Putting the Magic in the Onscreen Image

You can fix it in post-production

It isn't just the camera, and it isn't about realism

With today's emphasis on big screens with amazing display resolution, and the inexpensive DSLR cameras with amazing image capture resolution, several questions are raised, such as: "How much detail should I capture?" and "How real should the image look?" and "Which equipment should I use?" and "What about that mysterious encoding?"

Many things affect detail... or detail affects them. Realism and mood are directly affected by the level of detail captured in an image. Conversely, detail is affected by camera capabilities, lighting, image movement, encoding compression, bandwidth, image rendering size and resolution, and choice of formats: SD, HD-lo (720), HD-hi (1080). Where do you start in determining each of these elements?

Start with Hollywood. Hollywood has been projecting images on very big screens for years. Every blemish on an actor, such as a wrinkle or spot or scar, is coated with thick "pancake" makeup, or embellished with a body stocking. Why hide all of this? Movies are our great escape. There is nothing real about them except they portray a possible journey in another land and time. Distracting detail can destroy that illusion. The image on screen allows us to project our idealized fantasy journey onto the actor or set.

Get real about getting real

Despite the occasional emphasis on realism, the unrealities of movies are that they compress time and space by connecting disparate events portraying some reality created by a writer's, producer's, director's, and actor's interpretation of a character's possible aspirations, feelings, and actions during their journey. These are far from untruths, but far from reality. Reality is full of warts and distractions.

The realism should be in the story, as much as practical, and the image should be more "impressionistic," like an impressionist painting, suggesting reality without getting bogged down in irrelevant details. If a weed or a dead leaf would ruin the image, the painter simply leaves it out.

The mood of your movie affects the texture of the image. To give two examples, a gritty, stark reality mood will likely have the lights in the "cold" spectral range (think fluorescent lights) and the image high resolution showing broken edges, warts, and litter. This makes the real, gritty world of the story inescapable to the viewer.

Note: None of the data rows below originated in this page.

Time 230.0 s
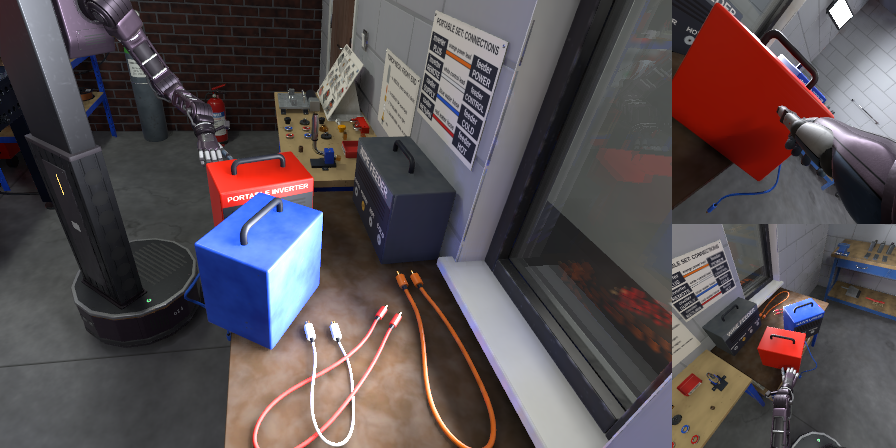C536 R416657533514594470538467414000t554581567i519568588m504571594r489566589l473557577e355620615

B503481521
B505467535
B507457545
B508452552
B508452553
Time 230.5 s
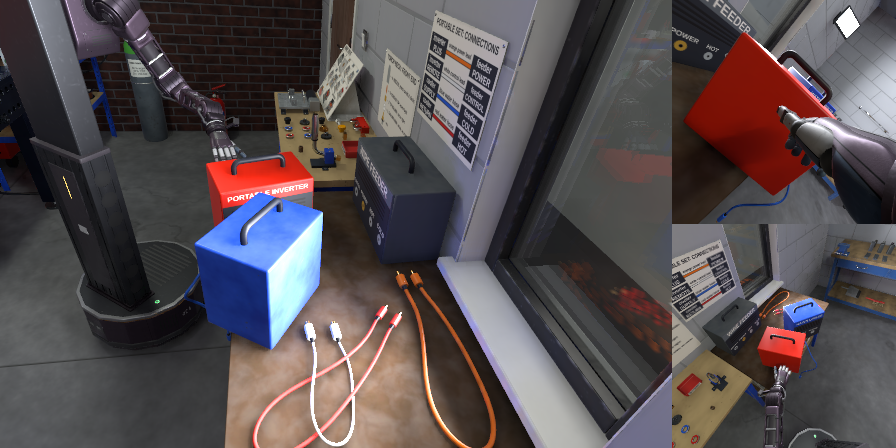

In a romantic scene, the lights will likely be lower and in the warmer spectral range (think incandescent light bulb... if there are still any for sale). Incandescent lights bring out the flesh tone, and lower lighting brightness masks the details that spoil the image.

Between these two extremes are where most movies fall. The image is not detailed enough to slap us in the face with reality, but neither is it so soft that we see an overly idealized version.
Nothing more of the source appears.